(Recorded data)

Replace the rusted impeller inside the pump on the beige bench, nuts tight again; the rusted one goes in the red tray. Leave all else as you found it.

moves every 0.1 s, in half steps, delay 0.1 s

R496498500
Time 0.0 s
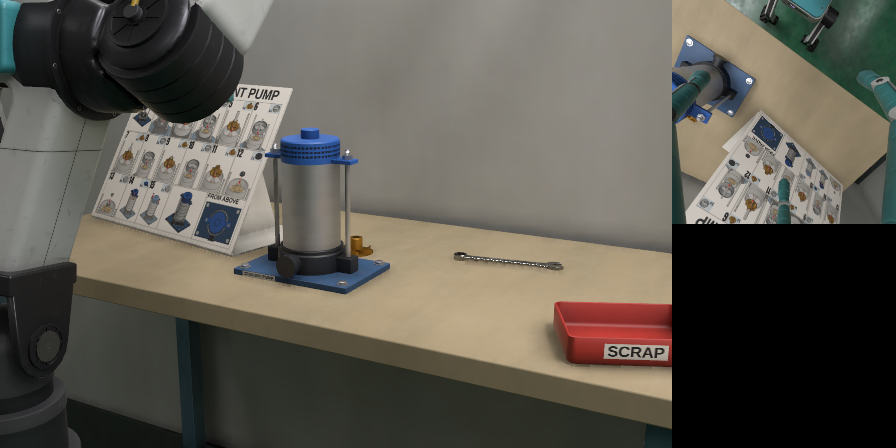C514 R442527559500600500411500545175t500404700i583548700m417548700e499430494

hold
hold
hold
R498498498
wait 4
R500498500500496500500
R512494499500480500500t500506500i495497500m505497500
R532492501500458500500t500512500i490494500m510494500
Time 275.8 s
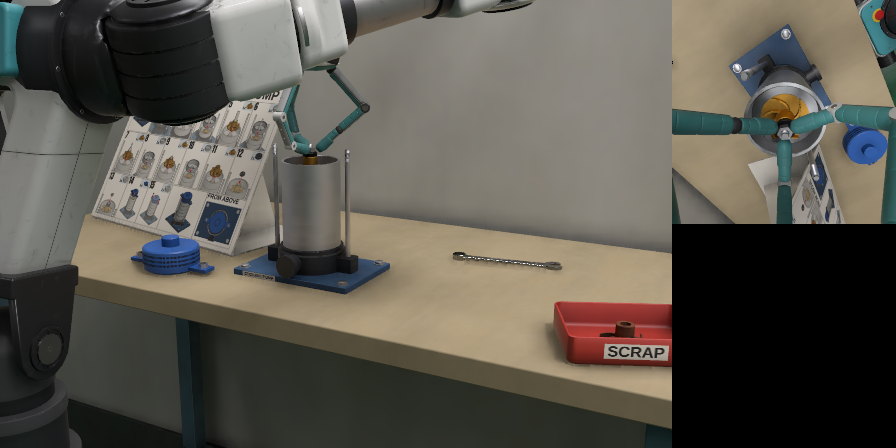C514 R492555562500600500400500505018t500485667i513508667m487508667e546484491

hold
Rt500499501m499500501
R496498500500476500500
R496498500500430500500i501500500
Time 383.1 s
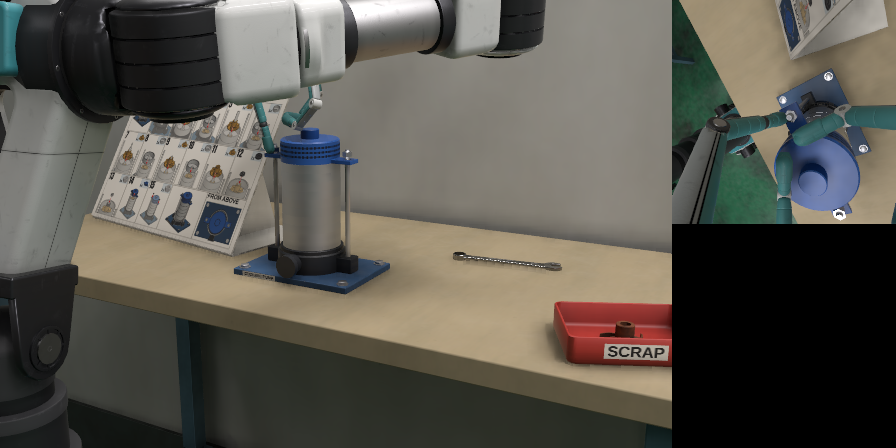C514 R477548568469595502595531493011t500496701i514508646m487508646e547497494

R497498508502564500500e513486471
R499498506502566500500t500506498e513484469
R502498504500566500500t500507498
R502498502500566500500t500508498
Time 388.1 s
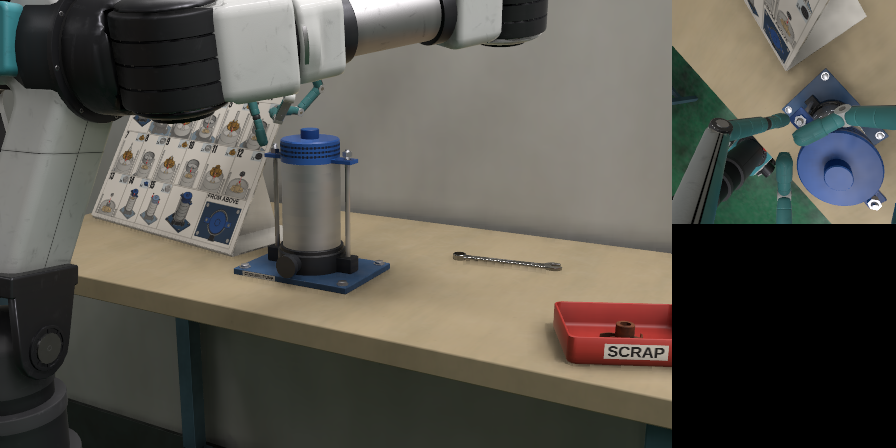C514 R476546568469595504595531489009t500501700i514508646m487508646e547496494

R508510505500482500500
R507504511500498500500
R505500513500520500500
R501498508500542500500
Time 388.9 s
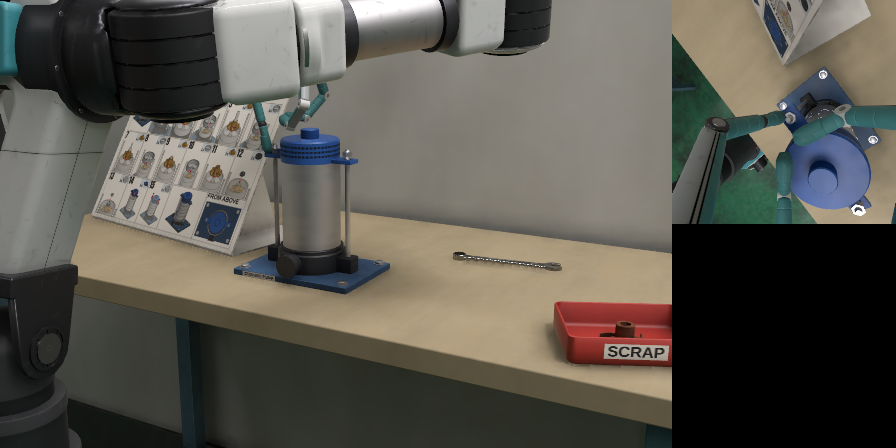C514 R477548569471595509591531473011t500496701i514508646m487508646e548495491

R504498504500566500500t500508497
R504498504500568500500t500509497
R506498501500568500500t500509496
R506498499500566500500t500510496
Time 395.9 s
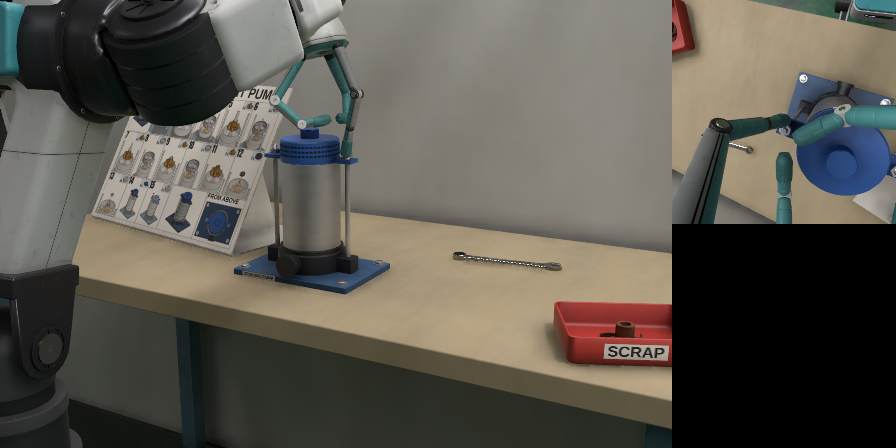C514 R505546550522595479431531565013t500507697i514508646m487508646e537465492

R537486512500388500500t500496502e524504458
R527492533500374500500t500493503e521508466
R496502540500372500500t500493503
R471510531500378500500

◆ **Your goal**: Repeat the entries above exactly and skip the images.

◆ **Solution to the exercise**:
Replace the rusted impeller inside the pump on the beige bench, nuts tight again; the rusted one goes in the red tray. Leave all else as you found it.

moves every 0.1 s, in half steps, delay 0.1 s

R496498500
Time 0.0 s
C514 R442527559500600500411500545175t500404700i583548700m417548700e499430494

hold
hold
hold
R498498498
wait 4
R500498500500496500500
R512494499500480500500t500506500i495497500m505497500
R532492501500458500500t500512500i490494500m510494500
Time 275.8 s
C514 R492555562500600500400500505018t500485667i513508667m487508667e546484491

hold
Rt500499501m499500501
R496498500500476500500
R496498500500430500500i501500500
Time 383.1 s
C514 R477548568469595502595531493011t500496701i514508646m487508646e547497494

R497498508502564500500e513486471
R499498506502566500500t500506498e513484469
R502498504500566500500t500507498
R502498502500566500500t500508498
Time 388.1 s
C514 R476546568469595504595531489009t500501700i514508646m487508646e547496494

R508510505500482500500
R507504511500498500500
R505500513500520500500
R501498508500542500500
Time 388.9 s
C514 R477548569471595509591531473011t500496701i514508646m487508646e548495491

R504498504500566500500t500508497
R504498504500568500500t500509497
R506498501500568500500t500509496
R506498499500566500500t500510496
Time 395.9 s
C514 R505546550522595479431531565013t500507697i514508646m487508646e537465492

R537486512500388500500t500496502e524504458
R527492533500374500500t500493503e521508466
R496502540500372500500t500493503
R471510531500378500500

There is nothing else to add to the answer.